Conversation Intelligence

Sentiment Analysis

By Vadim Kouznetsov, Founder of BubblyPhone · Last updated April 5, 2026

Sentiment analysis is the classification of text or speech along an emotional axis — typically positive, neutral, or negative — to measure how a caller feels about the conversation, a topic, or a brand, at the sentence level, the turn level, or the whole-call level. It is the metric that every AI phone agent dashboard displays first, and the metric that most frequently means the wrong thing.

Three levels of sentiment

The same audio can produce three different sentiment scores depending on what you measure.

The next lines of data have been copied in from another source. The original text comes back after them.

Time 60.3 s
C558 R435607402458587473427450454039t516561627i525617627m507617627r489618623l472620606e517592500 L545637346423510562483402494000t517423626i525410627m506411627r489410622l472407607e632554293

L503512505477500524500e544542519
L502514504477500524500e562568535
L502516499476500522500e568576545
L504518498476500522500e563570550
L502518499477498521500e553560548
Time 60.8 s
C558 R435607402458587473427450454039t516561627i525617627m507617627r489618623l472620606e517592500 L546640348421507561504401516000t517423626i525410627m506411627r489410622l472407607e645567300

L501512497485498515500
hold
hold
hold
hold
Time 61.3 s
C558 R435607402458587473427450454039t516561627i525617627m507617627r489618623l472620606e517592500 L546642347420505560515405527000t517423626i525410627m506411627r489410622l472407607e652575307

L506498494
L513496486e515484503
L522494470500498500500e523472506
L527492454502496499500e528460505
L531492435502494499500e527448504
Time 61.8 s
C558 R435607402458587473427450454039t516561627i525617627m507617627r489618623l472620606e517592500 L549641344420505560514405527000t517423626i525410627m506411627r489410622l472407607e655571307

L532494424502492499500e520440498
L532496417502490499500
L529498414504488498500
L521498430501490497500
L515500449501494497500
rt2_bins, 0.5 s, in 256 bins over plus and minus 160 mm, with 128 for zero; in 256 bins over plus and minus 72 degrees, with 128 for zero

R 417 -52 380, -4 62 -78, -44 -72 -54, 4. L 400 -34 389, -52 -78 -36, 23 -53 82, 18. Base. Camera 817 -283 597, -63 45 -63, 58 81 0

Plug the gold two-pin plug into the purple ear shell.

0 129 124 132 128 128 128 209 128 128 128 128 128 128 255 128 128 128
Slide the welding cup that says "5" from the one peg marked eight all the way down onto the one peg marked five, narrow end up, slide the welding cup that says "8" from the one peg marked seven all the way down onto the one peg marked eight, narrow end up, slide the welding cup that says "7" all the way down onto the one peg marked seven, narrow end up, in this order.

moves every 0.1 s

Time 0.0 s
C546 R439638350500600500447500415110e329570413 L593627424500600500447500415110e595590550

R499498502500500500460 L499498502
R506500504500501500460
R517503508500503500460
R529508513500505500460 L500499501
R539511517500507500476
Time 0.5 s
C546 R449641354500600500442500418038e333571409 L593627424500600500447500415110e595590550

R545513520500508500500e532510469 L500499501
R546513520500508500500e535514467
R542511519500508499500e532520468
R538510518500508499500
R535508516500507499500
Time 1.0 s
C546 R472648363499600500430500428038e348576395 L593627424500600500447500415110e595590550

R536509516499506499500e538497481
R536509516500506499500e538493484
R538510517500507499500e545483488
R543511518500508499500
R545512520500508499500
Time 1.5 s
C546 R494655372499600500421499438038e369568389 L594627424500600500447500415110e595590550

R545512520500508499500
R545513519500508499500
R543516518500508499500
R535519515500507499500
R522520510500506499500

Sentence-level sentimentscores each individual utterance. It is the easiest to compute and the most misleading. A caller who says “I am really frustrated” early in a call and “thank you so much” at the end has produced one negative sentence and one positive sentence, but the overall experience is positive — the AI resolved their frustration. Averaging the sentences gives you neutral, which is wrong.

Turn-level sentimentscores each back-and-forth exchange. This captures more context but still misses trajectory. Two calls can have the same distribution of turn sentiments in very different orders — one starts negative and ends positive (a save), the other starts positive and ends negative (a churn risk). Without looking at the sequence, both look the same.

Whole-call sentiment with trajectory is what actually works. The LLM reads the entire transcript, outputs an overall score, and separately notes the starting and ending state. This is enough to distinguish a saved call from a soured one, and it is what a human QA reviewer does naturally when they grade a conversation.

Why sentiment scores are often wrong in ways that matter

Sentiment models are trained on text. Phone calls are speech. The conversion from speech to text loses information that matters for sentiment.

Tone is gone.“That’s great” sincere and “that’s great” sarcastic are the same three words in a transcript. A human listening to the audio knows the difference. A text-based sentiment model cannot.
Silence is information. A caller who goes quiet for eight seconds has told you something about how they feel. In a transcript, that silence is just a gap. Speech-to-speech models preserve this signal; text-based analysis loses it.
Politeness masks frustration. Callers in many cultures stay polite even when they are angry. A sentiment model trained on web text will score a polite complaint as neutral or positive, missing the actual dissatisfaction entirely.
Resolution trumps tone.A call that stays negative throughout but ends with the caller’s problem solved is a successful call. Sentiment alone cannot tell you that.

The metric you probably actually want

For most AI phone agent teams, “sentiment” is a proxy for a more specific question: did the caller get what they wanted?. That question has a cleaner answer than sentiment does. It is a yes or no. You can check it against the transcript directly, without needing to guess at emotional state. And it maps to business metrics (conversion, resolution rate, churn) that sentiment does not.

The practical recommendation: track outcome as your primary metric (did the goal get met?), sentiment as a secondary signal (how did the caller feel about how it was met?), and trajectory as a diagnostic (where in the call did things turn around or go wrong?). Alone, sentiment is a vanity metric. In combination with outcome, it becomes diagnostic information about what to improve.

When speech-native sentiment wins

One case where sentiment analysis actually becomes reliable is when it is performed on audio directly rather than on the transcript. Modern speech-to-speech models and audio-native classifiers can detect prosodic features — pitch, intensity, speaking rate, pauses — that text loses. They pick up sarcasm and frustrated politeness that text models cannot.

This is not free. Audio-native sentiment analysis is more expensive per call than text-based, and the tools are less mature. But for high-stakes applications — a suicide-prevention hotline, a churn-risk flagging system, a fraud-detection pipeline — audio-based sentiment is where the accuracy lives.